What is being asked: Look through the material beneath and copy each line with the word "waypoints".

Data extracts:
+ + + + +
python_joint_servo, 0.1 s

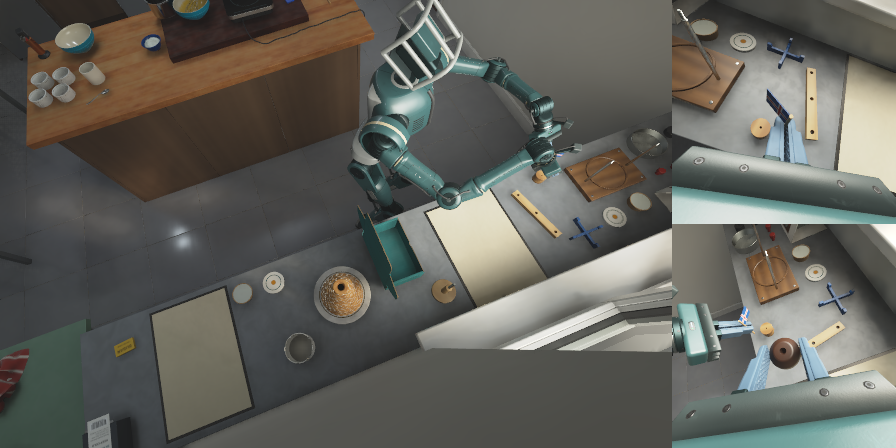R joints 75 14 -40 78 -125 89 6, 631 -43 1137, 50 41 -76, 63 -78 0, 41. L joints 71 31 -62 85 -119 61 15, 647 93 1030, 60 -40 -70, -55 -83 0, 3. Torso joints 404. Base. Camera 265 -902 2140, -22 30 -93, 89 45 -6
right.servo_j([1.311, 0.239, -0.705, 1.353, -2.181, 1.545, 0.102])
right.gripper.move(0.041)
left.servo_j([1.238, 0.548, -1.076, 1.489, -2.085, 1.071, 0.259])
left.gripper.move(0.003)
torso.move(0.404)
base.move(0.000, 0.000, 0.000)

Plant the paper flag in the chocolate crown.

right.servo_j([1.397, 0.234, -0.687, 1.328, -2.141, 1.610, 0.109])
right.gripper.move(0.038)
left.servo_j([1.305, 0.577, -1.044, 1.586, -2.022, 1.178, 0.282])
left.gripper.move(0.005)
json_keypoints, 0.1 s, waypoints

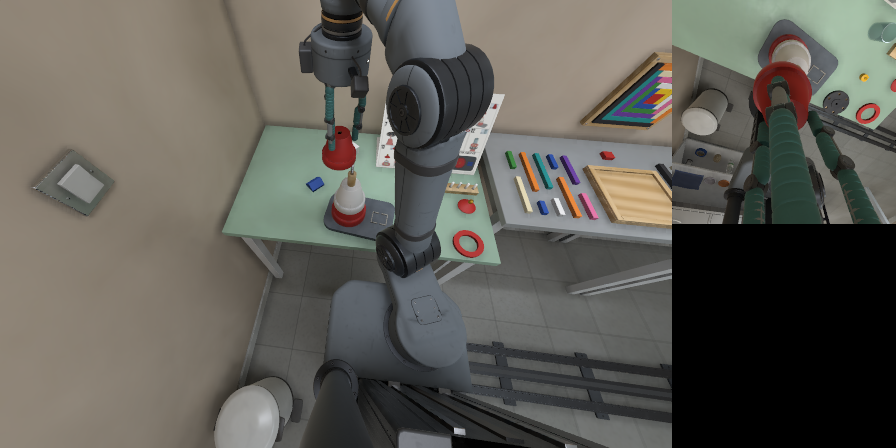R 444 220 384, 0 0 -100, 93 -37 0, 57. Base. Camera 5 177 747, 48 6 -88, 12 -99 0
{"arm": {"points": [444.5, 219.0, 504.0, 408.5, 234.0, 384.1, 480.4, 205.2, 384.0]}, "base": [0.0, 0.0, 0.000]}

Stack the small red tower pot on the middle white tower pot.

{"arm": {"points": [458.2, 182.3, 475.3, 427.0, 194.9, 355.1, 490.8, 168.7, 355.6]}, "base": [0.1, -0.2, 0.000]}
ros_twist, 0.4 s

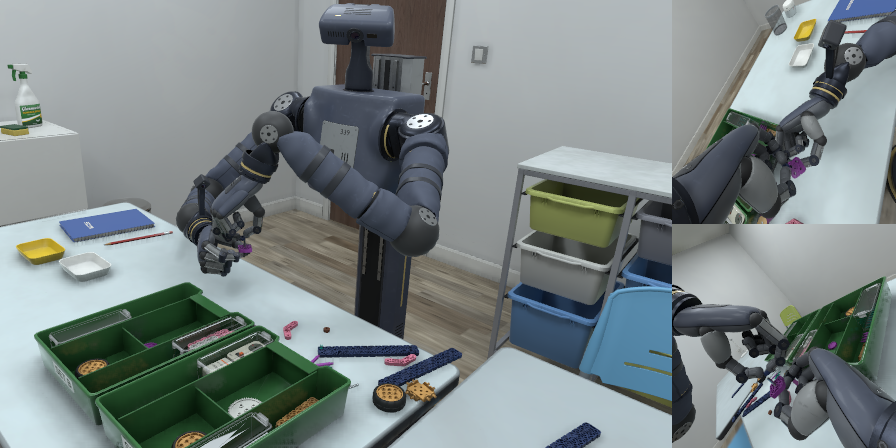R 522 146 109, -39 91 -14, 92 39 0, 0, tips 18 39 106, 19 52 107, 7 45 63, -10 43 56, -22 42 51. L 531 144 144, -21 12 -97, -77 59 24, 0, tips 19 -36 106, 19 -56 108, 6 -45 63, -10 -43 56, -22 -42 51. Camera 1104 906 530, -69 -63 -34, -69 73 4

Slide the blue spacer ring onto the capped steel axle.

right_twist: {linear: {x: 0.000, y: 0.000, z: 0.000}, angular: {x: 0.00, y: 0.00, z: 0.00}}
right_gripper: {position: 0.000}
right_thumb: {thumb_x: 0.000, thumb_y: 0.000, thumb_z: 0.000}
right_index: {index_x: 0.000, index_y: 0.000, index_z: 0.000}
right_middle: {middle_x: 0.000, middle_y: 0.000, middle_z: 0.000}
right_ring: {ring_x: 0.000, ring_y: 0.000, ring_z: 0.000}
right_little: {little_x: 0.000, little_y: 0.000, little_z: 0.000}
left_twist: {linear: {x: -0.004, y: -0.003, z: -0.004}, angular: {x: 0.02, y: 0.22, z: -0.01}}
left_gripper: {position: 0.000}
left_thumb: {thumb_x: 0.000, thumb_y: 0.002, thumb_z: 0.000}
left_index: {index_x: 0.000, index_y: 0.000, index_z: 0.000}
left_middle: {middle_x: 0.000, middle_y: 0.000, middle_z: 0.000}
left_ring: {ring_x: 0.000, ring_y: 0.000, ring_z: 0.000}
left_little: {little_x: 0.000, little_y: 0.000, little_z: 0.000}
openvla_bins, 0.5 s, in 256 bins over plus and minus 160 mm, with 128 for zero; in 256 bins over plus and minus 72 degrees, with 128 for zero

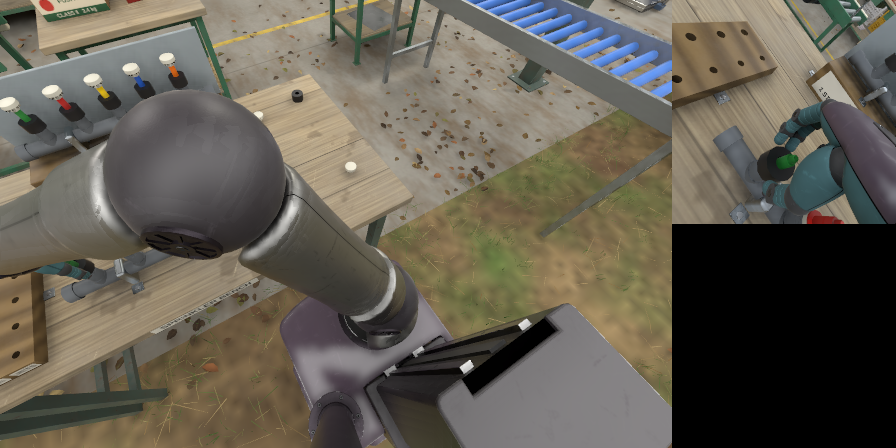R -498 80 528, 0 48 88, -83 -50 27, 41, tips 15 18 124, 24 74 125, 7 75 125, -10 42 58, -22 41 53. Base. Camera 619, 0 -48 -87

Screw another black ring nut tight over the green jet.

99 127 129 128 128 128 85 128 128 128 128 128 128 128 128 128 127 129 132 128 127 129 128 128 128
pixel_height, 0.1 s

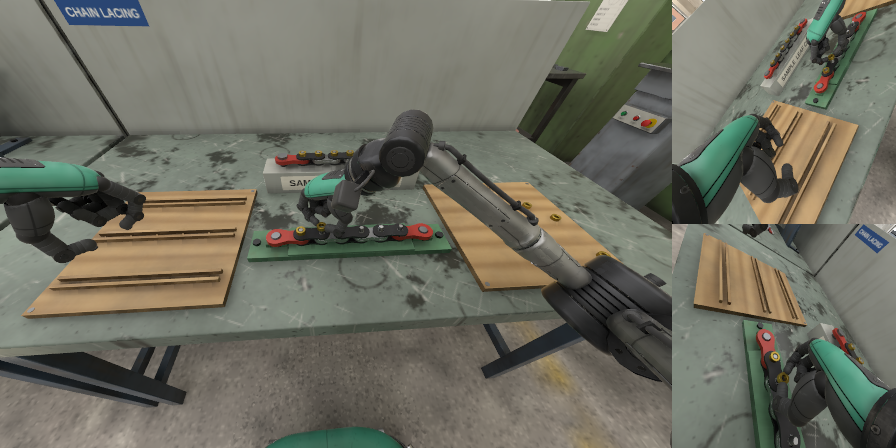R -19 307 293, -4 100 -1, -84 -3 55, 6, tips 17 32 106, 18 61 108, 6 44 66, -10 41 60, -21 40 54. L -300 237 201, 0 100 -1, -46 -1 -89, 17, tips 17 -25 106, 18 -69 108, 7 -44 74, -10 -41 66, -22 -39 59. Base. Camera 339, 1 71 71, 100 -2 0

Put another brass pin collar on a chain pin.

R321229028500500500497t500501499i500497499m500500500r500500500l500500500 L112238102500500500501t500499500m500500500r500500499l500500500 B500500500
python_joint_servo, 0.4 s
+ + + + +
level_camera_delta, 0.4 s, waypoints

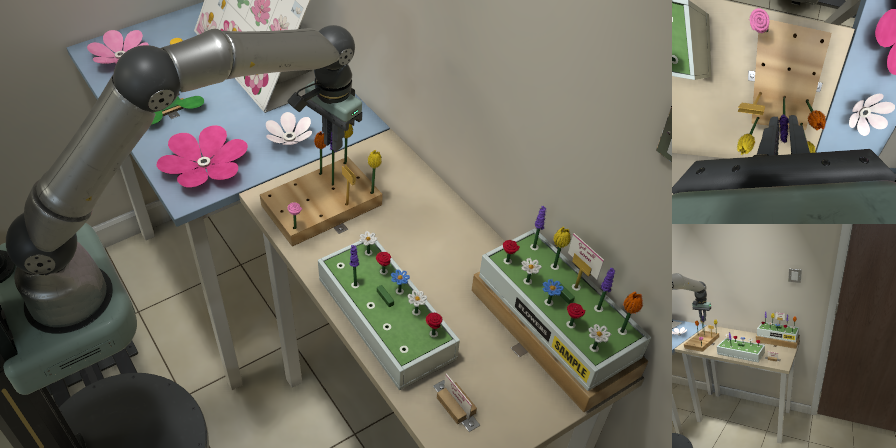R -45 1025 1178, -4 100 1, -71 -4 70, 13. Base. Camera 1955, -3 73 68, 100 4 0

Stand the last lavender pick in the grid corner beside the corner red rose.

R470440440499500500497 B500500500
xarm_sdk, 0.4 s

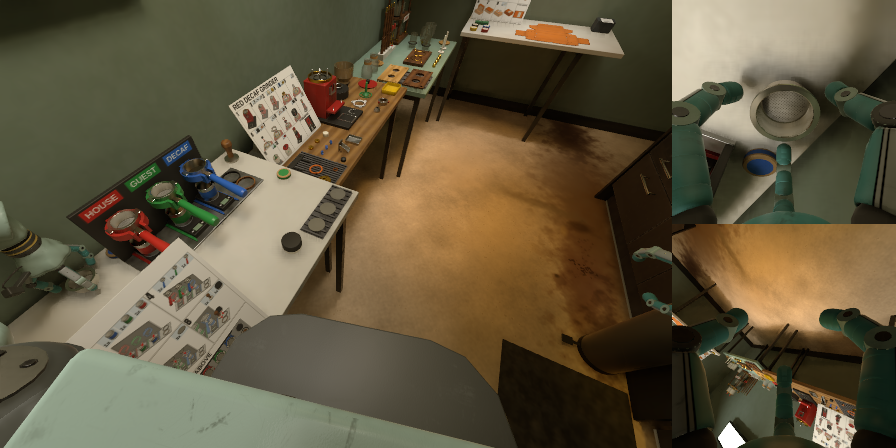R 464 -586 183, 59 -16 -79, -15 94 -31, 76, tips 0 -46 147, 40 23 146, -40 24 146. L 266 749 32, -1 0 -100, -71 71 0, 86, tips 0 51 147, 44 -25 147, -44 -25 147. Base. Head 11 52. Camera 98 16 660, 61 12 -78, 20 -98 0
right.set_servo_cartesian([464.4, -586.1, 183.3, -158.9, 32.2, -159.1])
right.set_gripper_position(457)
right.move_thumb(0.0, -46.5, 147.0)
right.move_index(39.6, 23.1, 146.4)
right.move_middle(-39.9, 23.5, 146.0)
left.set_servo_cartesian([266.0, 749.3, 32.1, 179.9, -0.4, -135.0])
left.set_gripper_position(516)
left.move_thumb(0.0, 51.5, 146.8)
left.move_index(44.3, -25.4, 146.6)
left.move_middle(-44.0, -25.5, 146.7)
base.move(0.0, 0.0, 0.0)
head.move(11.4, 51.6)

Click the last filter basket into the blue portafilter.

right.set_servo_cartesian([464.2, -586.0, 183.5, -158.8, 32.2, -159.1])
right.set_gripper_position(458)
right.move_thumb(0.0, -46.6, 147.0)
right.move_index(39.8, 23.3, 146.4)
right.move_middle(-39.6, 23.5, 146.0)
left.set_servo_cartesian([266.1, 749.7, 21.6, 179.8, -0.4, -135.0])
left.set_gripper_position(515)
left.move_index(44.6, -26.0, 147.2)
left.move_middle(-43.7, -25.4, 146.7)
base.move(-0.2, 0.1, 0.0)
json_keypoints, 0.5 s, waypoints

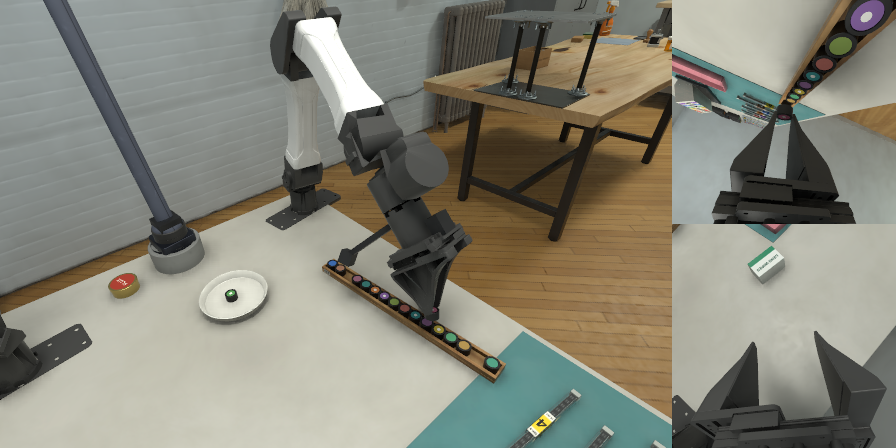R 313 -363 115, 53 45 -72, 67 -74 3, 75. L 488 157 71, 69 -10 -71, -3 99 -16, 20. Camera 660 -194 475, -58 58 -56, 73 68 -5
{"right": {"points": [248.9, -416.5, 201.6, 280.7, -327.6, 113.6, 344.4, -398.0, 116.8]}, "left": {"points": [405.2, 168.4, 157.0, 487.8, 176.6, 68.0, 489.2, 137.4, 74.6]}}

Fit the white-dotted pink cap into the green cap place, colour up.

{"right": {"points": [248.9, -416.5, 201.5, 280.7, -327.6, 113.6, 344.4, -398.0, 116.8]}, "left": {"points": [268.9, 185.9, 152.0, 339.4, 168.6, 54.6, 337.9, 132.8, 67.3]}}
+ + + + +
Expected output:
json_keypoints, 0.1 s, waypoints
level_camera_delta, 0.4 s, waypoints
json_keypoints, 0.5 s, waypoints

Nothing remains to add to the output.